The woman grasped her purse and glared at the doctor, whose eyes were latent behind a mask of anonymity. She hated him, she didn't even know him--but she hated him, along with the atrocious animal she signed into his possession. She opened the door, placing herself in front of it, offering one last glance toward the boy--his back still arched. She slammed the door, and grasped her chest, finding her breath--breath she didn't know she had lost.

The room's atmosphere became incredible complacent, the aggressive emotions of the mother slowly dissipating as the clock hands ticked over the lines. The boy peered up from his knees, he saw Joel hunched over an old metal filing cabinet, the sides dinged up from years of frustration. He could see the paper the woman brought being placed into a manila folder titled: Elijah Crane. Four other names srrounded his, but before he could read them Hayes's closed the cabinet and brushed his hands together. The lamp beside the boy flickered, a tiny noise expressing the lamps fatigue and need for more energy.

"I can't imagine what you feel right now, so I'm not going to try and level with you Eli," Hayes said, finding it difficult to hold the boy's attention.

Eli said nothing--tears trickled toward the edge of his mouth, mixing with the already accumulated moisture of his lips. Hayes receded from the cabinet and smoothed down his shirt, which was neatly tucked into some nice black suit-pants. He took his glasses off the bridge of his nose, letting them fall onto his chest, the string attached to both ends clung to his neck--the glasses now comfortably hanging on his chest.

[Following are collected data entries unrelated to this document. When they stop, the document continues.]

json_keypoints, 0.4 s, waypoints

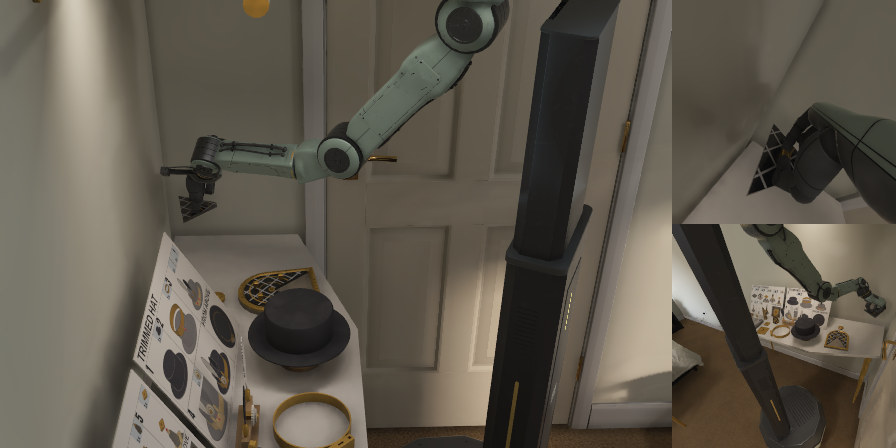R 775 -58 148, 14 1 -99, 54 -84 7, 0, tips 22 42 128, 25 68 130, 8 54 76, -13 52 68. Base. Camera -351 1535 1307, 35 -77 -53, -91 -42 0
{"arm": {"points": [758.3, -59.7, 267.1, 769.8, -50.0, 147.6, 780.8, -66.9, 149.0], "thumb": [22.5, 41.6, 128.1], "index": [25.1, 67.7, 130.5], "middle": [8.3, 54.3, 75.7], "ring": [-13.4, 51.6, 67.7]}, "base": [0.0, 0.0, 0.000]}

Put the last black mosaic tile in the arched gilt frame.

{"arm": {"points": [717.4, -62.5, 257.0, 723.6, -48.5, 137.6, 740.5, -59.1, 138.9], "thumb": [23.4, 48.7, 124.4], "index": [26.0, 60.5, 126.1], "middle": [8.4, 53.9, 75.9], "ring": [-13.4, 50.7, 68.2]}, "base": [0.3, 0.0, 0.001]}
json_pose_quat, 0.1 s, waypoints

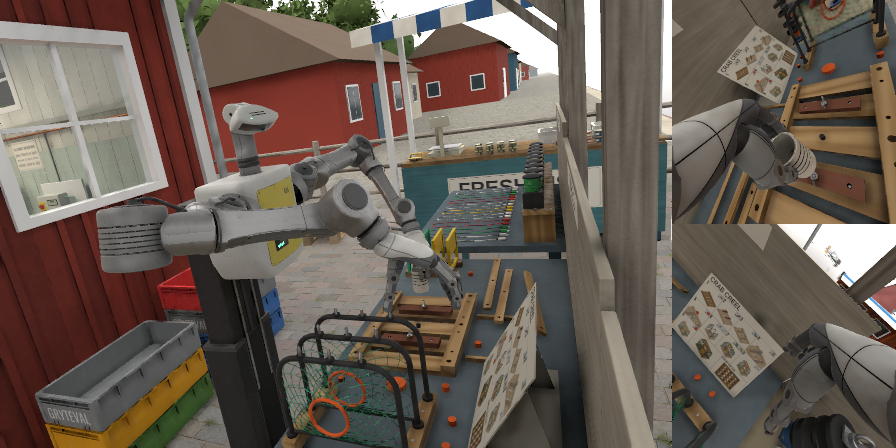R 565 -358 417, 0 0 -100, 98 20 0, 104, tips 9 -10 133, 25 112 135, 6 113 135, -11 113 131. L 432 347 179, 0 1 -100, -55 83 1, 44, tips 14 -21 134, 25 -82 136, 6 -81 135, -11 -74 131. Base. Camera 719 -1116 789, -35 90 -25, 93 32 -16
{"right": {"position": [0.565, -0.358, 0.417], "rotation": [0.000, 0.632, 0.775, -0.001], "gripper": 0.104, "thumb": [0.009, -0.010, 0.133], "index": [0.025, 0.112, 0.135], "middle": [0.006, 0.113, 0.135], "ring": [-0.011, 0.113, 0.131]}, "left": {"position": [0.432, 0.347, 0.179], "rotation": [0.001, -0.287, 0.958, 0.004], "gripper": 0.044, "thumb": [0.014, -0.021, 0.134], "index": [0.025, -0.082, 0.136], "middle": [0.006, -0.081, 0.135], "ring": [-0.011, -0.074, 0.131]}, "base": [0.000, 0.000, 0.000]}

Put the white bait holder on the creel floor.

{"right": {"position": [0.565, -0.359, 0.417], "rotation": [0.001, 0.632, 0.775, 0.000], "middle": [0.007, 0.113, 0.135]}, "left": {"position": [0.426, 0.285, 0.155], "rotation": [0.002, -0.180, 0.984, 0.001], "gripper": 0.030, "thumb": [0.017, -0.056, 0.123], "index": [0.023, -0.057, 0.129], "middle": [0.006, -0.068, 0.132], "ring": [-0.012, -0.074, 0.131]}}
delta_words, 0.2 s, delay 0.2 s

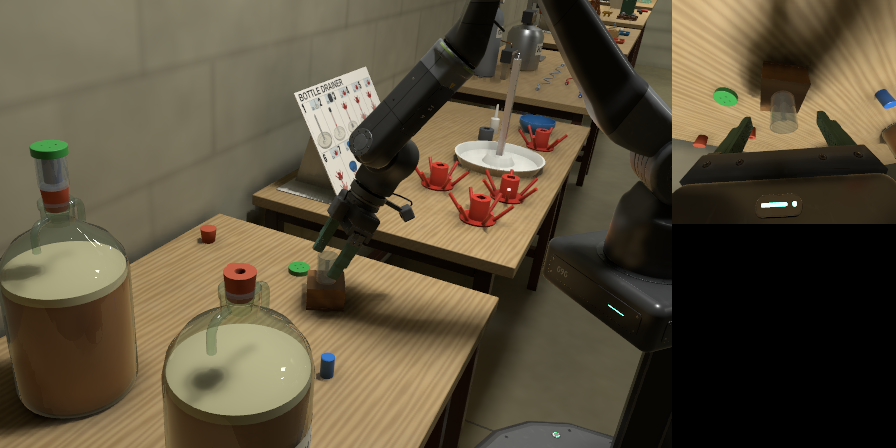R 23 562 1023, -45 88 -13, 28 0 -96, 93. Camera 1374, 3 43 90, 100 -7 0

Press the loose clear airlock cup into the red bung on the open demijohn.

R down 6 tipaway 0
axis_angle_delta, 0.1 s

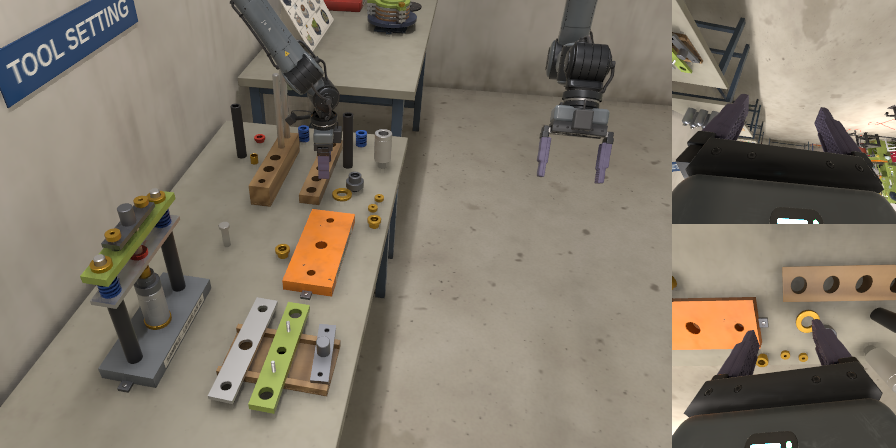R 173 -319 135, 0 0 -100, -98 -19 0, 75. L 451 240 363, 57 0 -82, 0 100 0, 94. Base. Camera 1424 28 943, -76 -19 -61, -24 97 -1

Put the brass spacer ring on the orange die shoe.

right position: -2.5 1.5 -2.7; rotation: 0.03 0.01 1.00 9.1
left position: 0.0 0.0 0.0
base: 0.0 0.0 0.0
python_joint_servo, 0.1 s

Eli finally let his eyes scan over the man who had technically adopted him, but he found it hard to stare him directly in the eyes. Hayes was a younger man, Eli noticed, but the sporadic grey hairs on his short beard added a couple years to his face. If Eli were to speculate his age, he would estimate late thirties. The bags under his eyes indicated an uneven sleep pattern. Insomnia? Eli wondered, his eyes narrowing as he inspected the emotions on the older man's face. He could see nothing particularly threatening about this man, other than the restlessness that sketched his face in premature wrinkles.